Thirty is a ripe old age, maybe older than a good chunk of Register readers. Even for those of you for whom Excel is a spring chicken, how many applications or even operating systems are you still using of a similar age outside the Office suite?
Is Windows 10 the same OS as Windows 2.0? Is that still your grandfather's axe, now that you have replaced the head and your father replaced the handle?
Microsoft's legendary spreadsheet software was born in November 1987. Note to both of you Apple-non-fanbois out there, there was no V1.x for Windows: Excel was first released for the Mac. When ported to Windows 2.x the versions for both OSes were synced at 2.0.
Steve Jobs said that an Excel forerunner, VisiCalc, was: What propelled the Apple II to the success it achieved, and made Apple the company into the monster that it became, in spite of spreadsheets being the least cool app ever. Compare and contrast with 1987's real cool tech such as the boombox, Zelda II: The Adventure of Link and the T800 Transputer.
Spreadsheets can do amazing things, much more than just adding up columns of numbers: what-if business modelling, field data collection, data charting, and even live trading in the City, but like all good tools they can be used badly. Fumble-fingered formulae and worse references than a fraudster applying to run a bank.
[Lots more at the link...]
(Excerpt) Read more at theregister.co.uk ...
Psychologically, too.
Many businesses were destroyed and many people lost their jobs due to a new type of cube dweller: the MBA spreadsheet monkey. While spreadsheets are great for inputting numbers, it's very difficult to input non-numbers like quality, skill, and wisdom.
not only that, but 30 is NOT “middle age”.
After having failed as a manager of people, Excel allowed me to find an employment niche I could be successful with. Colorful charts and graphs chock full of meaningless information for upper management.
I use everyday at werkz..
Already Microsoft’s flagship product has exhibited so many “human” traits:
<>buy out the neighbors
<>failure to consummate the marriage (Yahoo)
<>physical breakdown — the Blue Screen of Death
Did you salvage my old hard drive?
'1 2 3' had a feature still missing from Excel today. Our company liked to see salary charts plotted as age vs. annual salary. It later became 'experience' vs. salary as ageism became undesirable. Experience was simply (age - 21). Lotus allowed placing a label anywhere around a data point, above, below, left, right, and more. Excel 97 allowed simply above the point. Excel would make salary charts unreadable for even small departments by over writing names and data points. I would enter the data in Excel, translate it to Lotus, move the labels to make the charts clear, then translate them back to Excel for presentation. I still use Excel (and no longer '1 2 3') for reports and presentations and some analyses. I have run up against size limits for large multichannel time sampled data sets, but simple decimation software fixes that for most report quality charts.

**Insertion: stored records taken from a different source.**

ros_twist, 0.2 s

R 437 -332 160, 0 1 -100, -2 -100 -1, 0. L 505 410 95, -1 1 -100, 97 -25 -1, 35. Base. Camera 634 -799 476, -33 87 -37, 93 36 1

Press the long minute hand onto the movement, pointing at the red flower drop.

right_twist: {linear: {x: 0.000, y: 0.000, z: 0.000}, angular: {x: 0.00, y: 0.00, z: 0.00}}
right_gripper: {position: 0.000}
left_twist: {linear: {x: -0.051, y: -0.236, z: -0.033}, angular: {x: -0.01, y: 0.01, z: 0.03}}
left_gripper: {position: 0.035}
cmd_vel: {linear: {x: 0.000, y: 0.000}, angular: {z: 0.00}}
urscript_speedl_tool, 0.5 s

I moved from IT to Finance at a large corporation. My first task was to convert a Lotus 123 system to Excel. I had to learn 123 code and convert it to Excel macros. This was pre-VBA days.

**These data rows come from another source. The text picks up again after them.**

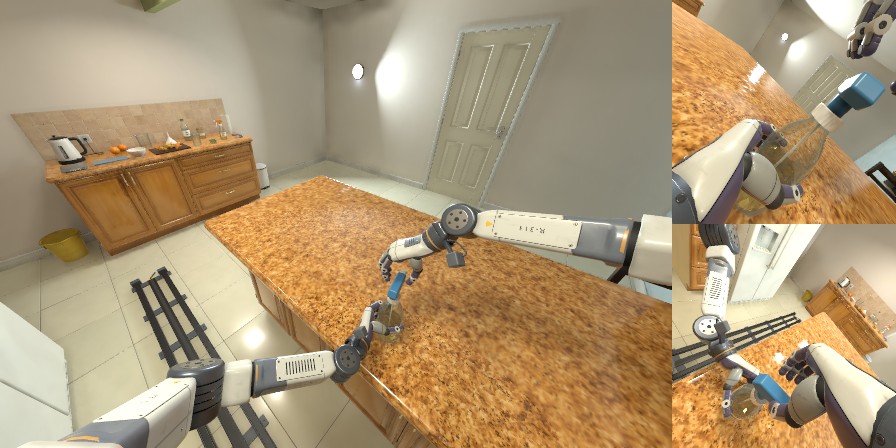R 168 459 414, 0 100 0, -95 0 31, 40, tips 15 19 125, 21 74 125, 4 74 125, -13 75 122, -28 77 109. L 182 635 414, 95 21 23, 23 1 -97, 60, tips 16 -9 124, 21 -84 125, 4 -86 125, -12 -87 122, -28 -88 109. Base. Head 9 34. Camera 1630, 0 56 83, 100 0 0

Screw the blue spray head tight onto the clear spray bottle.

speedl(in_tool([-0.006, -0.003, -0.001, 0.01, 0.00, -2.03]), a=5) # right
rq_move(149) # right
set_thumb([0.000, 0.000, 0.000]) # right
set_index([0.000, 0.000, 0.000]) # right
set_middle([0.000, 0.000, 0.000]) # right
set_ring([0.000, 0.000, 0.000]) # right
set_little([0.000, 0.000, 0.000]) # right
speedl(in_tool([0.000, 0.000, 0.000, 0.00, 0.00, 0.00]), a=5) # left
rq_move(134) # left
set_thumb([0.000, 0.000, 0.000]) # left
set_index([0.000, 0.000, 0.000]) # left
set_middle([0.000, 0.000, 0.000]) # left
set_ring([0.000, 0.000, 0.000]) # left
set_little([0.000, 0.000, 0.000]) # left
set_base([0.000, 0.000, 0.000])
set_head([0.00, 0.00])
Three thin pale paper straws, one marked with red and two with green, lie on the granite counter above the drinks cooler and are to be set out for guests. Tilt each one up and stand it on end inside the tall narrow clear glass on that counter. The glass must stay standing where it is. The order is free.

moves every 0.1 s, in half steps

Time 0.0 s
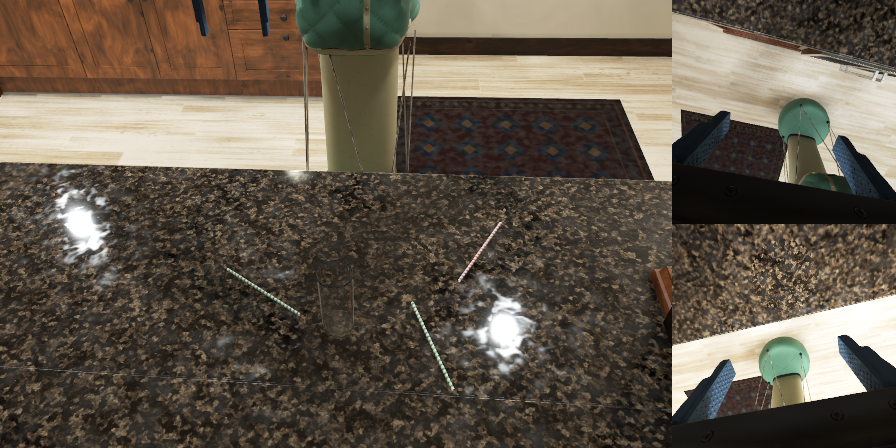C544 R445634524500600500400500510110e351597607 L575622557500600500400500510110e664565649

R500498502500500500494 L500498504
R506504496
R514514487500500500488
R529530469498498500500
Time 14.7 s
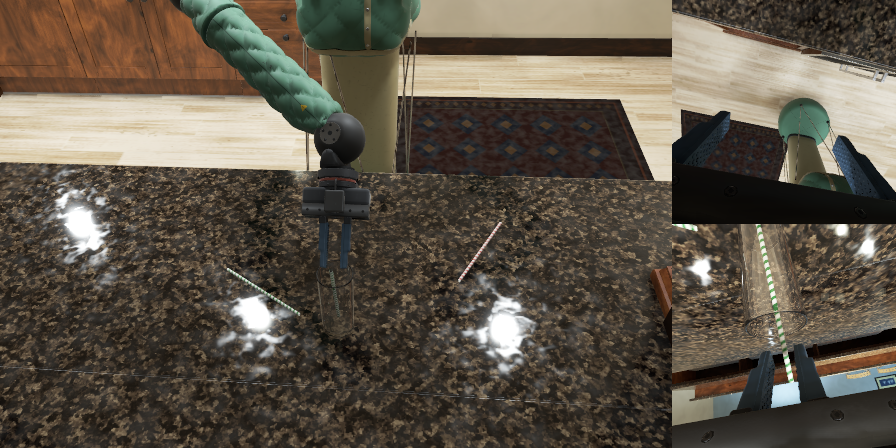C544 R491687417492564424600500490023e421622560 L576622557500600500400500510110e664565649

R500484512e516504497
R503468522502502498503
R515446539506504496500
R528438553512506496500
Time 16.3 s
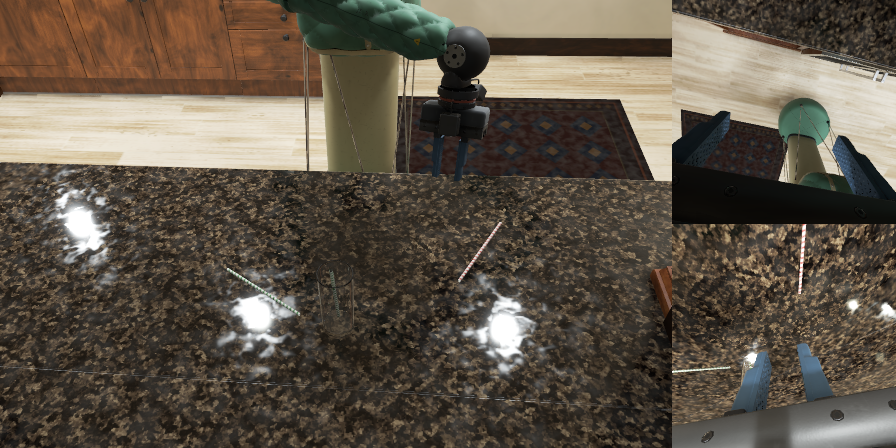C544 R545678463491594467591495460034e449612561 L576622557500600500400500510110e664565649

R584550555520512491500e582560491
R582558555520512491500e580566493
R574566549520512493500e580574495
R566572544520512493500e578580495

They may be referring to the old hippie slogan "Don't trust anybody over 30", meaning they're no longer young, and have started into middle-age.

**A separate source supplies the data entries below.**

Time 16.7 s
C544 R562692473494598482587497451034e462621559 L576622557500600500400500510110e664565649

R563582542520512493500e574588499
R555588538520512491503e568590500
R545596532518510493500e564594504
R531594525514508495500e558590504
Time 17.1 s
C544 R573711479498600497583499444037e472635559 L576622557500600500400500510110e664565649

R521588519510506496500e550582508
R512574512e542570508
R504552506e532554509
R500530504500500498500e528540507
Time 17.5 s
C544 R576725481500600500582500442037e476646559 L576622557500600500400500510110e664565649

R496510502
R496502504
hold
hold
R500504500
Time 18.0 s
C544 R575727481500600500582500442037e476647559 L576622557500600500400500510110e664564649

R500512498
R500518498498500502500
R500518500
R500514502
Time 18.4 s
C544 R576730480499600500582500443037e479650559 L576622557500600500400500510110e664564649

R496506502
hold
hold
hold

Being a very active, rock-n-roll-playing 65-yo myself, I looked at 40 as the beginning of middle age, and as far as I'm concerned, my "middle age" will continue until I damn well decide it's over. Maybe around 80, God willing and the creek don't rise.
Until a year ago excel and I spent a few hours a day together for many years
Been retired two years, but I try to keep my Excel skills fresh. I do not plan on reentering the workforce, but it keeps the gray matter from total atrophy.
I made the move to All-things-Apple many years ago. I should say almost all Apple as I still use Excel as my spreadsheet software of choice. Im sure that Apples Numbers software is just as good but I know so many Excel hacks that I dread the learning curve Id have to go through to get Numbers to do the same tricks I have Excel doing. Oh well, maybe one day.
Same boat here.
Oh I remember the slogan...those who used it thought thirty was decrepit
You might consider getting (free) LibreOffice for your Mac, since the “Calc” in that is considerably more Excel-compatible than Numbers, according to my spreadsheet-using friends who have one foot in the Mac camp and the other in the Windows camp.
I am in search of a good service for sending large files. I tried to use Dropbox and they have non existing customer service, so I want something I can rely on.
Customer service is a rare and precious thing these days. Dropbox and similar services are priced based on minimal-to-no personal service -- it's a "do it yourself, you can figure it out" approach, to keep prices down in an incredibly competitive market.
That said, there may be higher-priced file-sharing outfits that provide a better amount of customer service. I don't know of one offhand, but other FReepers may be able to chime in.
If nobody responds on this thread, consider creating a vanity thread yourself with the question, and address a comment to let Swordmaker, ThunderSleeps, and me know about it so we can ping our respective Ping Lists for you.